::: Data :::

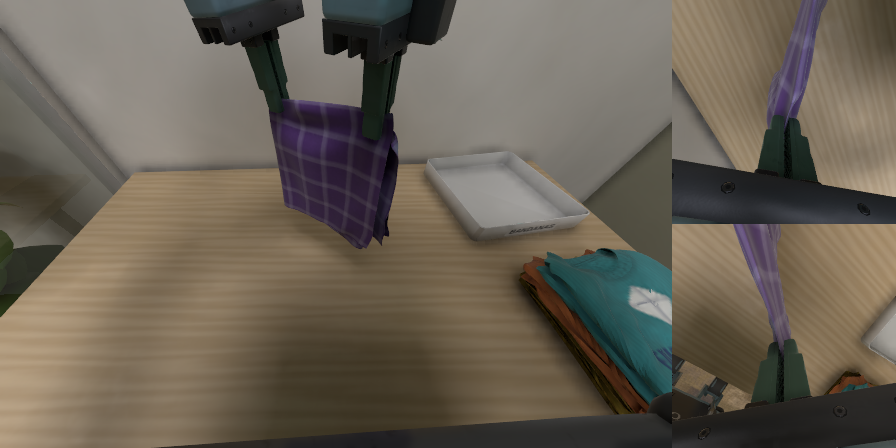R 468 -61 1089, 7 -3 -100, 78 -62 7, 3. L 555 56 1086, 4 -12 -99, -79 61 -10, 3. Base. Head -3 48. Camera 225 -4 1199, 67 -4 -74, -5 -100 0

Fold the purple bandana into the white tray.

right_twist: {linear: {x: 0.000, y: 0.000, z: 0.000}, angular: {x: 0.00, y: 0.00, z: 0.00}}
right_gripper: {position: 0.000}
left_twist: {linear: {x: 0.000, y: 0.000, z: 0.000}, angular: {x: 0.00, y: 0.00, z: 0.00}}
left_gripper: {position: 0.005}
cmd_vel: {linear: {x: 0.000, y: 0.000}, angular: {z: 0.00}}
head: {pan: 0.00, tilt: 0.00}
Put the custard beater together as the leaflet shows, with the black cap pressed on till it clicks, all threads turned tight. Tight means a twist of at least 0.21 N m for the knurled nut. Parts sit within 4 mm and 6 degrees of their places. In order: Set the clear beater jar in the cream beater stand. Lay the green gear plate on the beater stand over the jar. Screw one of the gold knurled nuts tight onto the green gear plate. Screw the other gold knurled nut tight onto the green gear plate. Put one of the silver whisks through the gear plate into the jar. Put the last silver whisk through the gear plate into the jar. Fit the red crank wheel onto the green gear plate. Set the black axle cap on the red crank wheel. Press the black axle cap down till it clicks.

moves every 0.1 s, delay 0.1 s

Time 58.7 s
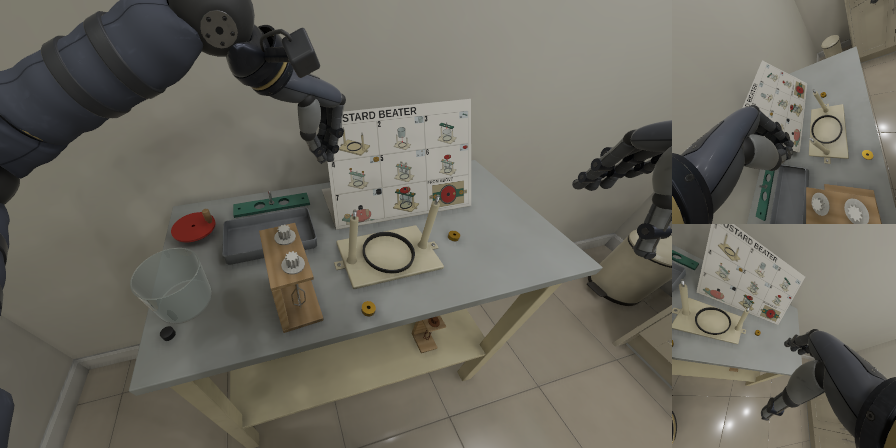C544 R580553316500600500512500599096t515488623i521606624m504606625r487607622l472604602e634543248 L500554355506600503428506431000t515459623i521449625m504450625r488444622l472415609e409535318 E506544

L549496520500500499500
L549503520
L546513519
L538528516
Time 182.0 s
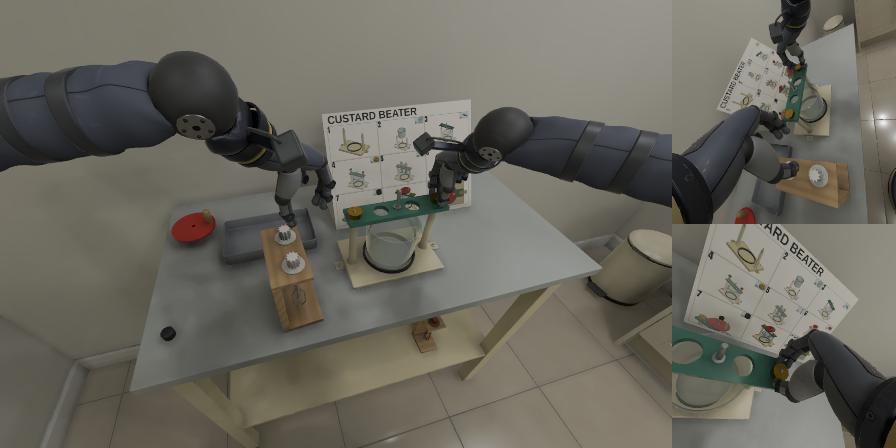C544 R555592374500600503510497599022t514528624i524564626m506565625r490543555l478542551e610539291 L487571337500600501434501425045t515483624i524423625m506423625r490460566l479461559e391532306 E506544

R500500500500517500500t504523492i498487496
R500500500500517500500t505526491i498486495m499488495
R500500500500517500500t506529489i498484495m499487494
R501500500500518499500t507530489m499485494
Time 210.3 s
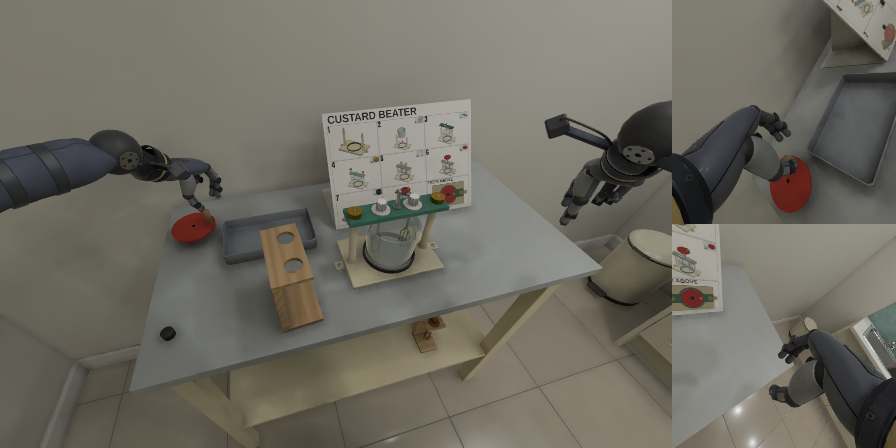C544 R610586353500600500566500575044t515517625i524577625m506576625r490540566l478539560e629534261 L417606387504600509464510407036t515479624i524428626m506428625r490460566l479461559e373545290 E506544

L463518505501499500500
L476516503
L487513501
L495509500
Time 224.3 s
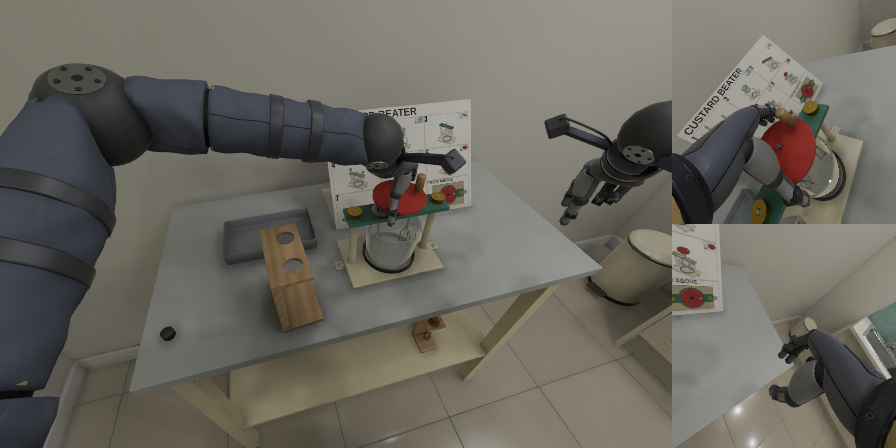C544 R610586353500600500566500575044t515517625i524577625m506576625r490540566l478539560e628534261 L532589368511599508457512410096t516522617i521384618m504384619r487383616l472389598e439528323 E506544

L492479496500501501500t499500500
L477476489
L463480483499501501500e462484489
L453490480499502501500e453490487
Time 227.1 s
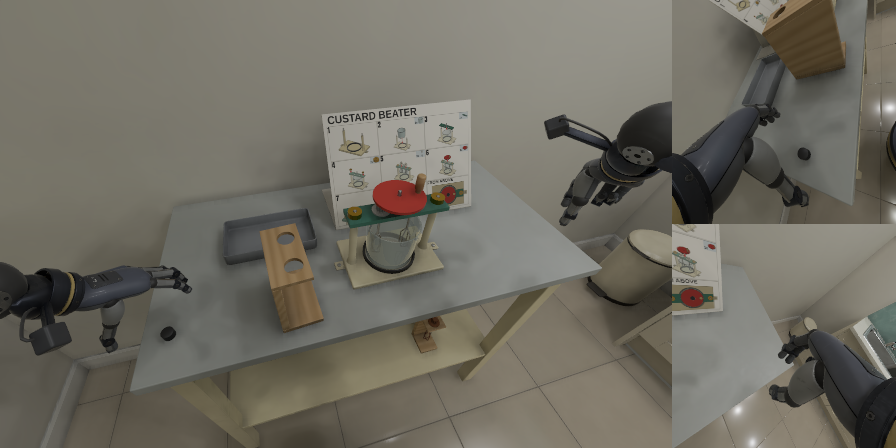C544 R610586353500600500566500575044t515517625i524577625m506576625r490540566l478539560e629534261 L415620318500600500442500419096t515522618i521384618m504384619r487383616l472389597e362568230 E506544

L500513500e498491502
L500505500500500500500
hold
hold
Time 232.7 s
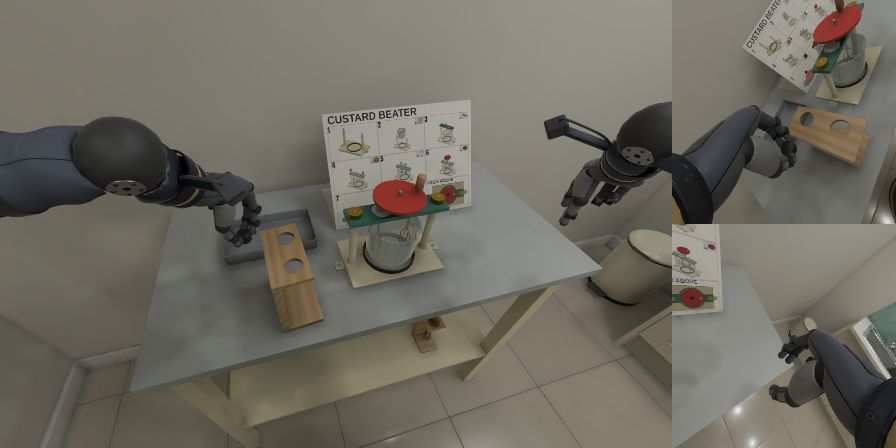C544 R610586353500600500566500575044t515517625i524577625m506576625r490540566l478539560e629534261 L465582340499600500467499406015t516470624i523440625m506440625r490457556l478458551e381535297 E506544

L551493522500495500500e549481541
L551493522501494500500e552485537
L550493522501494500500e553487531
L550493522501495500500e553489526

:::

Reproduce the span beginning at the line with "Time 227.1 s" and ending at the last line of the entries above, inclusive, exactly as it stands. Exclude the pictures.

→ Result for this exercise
Time 227.1 s
C544 R610586353500600500566500575044t515517625i524577625m506576625r490540566l478539560e629534261 L415620318500600500442500419096t515522618i521384618m504384619r487383616l472389597e362568230 E506544

L500513500e498491502
L500505500500500500500
hold
hold
Time 232.7 s
C544 R610586353500600500566500575044t515517625i524577625m506576625r490540566l478539560e629534261 L465582340499600500467499406015t516470624i523440625m506440625r490457556l478458551e381535297 E506544

L551493522500495500500e549481541
L551493522501494500500e552485537
L550493522501494500500e553487531
L550493522501495500500e553489526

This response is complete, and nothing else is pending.